OPTS      = -O0 -DADD_
F77OPTS   = -O3 -DADD_
FOPTS     = -O3 -DADD_ -x f95-cpp-input
NVOPTS    = -O3 -DADD_ --compiler-options -fno-strict-aliasing -DUNIX
LDOPTS    = -fPIC -Xlinker -zmuldefs


LIB        = -llapack -lf77blas -latlas -lcblas -lpthread -ldl -lclAmdBlas -lOpenCL -lgfortran -lm


GPUBLAS   = /opt/clAmdBlas-1.10.321

LIBDIR    = -L/home/seb/local/lib -L/opt/AMDAPP/lib/x86_64 -L$(GPUBLAS)/lib64
INC       = -I/home/seb/include -I$(GPUBLAS)/include -I/opt/AMDAPP/include


I have written a simple program inspired from testing_dgetrf that calculates the LU decomposition of a 3x3 matrix and print it:

Code: Select all
#include <stdio.h>
#include <stdlib.h>
#include <magma.h>

int main(void) {
  double * A;
  magmaDouble_ptr dA;
  magma_int_t * ipiv = malloc (3*sizeof (int));
  magma_queue_t  queue;
  magma_device_t device;
  magma_int_t info;
  int num;

  magma_init ();

  if ( MAGMA_SUCCESS == magma_get_devices (&device, 2, &num ) )
    fprintf( stderr, "magma_get_devices found %i GPU\n", num);

  if ( MAGMA_SUCCESS == magma_queue_create( device, &queue ) )
    fprintf( stderr, "queue created \n");


  // Allocate and fill matrix
  magma_malloc_host((void**) &A, 9*sizeof(double));
  *(A) = 2.; *(A+1) = -1.; *(A+2) = 0.;
  *(A+3) = -1.; *(A+4) = 2.;*(A+5) = -1.;
  *(A+6) = 0.; *(A+7) = -1.; *(A+8) = 2.;


  // Copy matrix on GPU
  if ( MAGMA_SUCCESS == magma_malloc((magma_ptr *) &dA,
                 (3*3) * sizeof (double)) )
    fprintf (stderr, "malloc is a success\n");

  if ( MAGMA_SUCCESS == magma_dsetmatrix( 3, 3, A, 0, 3, dA, 0, 3, queue) )
    fprintf (stderr, "dsetmatrix is a success\n");


  // Get LU decomposition
  magma_dgetrf_gpu ( 3, 3, dA, 0, 3, ipiv, &info, queue);

  if ( info == MAGMA_SUCCESS)
    fprintf (stderr, "DGETRF is a success\n");
  else
    exit(-1);


  // Retrieve and print result
  if ( MAGMA_SUCCESS == magma_dgetmatrix( 3, 3, dA, 0, 3, A, 0, 3, queue))
    fprintf (stderr, "dsetmatrix is a success\n");
  fprintf(stdout, "%f %f %f \n %f %f %f\n %f %f %f \n",
     *A, *(A+1), *(A+2),
          *(A+3), *(A+4), *(A+5),
     *(A+6), *(A+7), *(A+8));


  // Free structures
  magma_free (dA);
  magma_free_host (A);
  free (ipiv);
  magma_queue_destroy (queue);
  magma_finalize ();

  return 0;
}


I compile the code using
gcc -c -I/opt/AMDAPP/include -I/home/seb/local/include magma_test.c -o magma_test.o
gcc magma_test.o -o magma_test.exe -L/opt/AMDAPP/lib/x86_64/ -L/home/seb/local/lib `pkg-config --cflags --libs magma`

which seems to work fine.
When I run the program, the initialisation stage works fine, but magma_dsetmatrix leads to the code crashing due to a "segmentation fault"

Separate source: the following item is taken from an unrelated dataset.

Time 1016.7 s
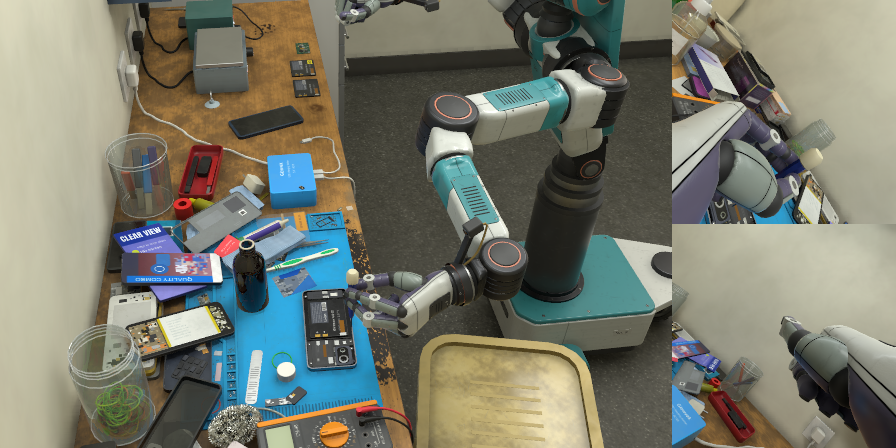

Here is what I get from gdb:
Program terminated with signal 11, Segmentation fault.
#0 0x00007f6629091bbb in clEnqueueWriteBufferRect ()
from /opt/AMDAPP/lib/x86_64/libOpenCL.so.1
(gdb) up
#1 0x0000000000413dfb in magma_dsetmatrix ()

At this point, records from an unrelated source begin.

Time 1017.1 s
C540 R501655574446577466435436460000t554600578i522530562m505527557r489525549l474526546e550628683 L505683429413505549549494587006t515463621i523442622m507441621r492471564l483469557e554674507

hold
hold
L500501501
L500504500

The strange thing is that if I replace magma_dsetmatrix by the equivalent clEnqueueWriteBufferRect command, the code does not crash and performs the LU decomposition properly. Also, testing_dgetrf_gpu on my system runs very slow, and the GPU hardly seems to be faster than the CPUs. Independently, I have run a program called FlopsCL to assess the speed of my GPU as it is installed and it seems to show that the GPU performs normally (around 1000 GFlops in double precision).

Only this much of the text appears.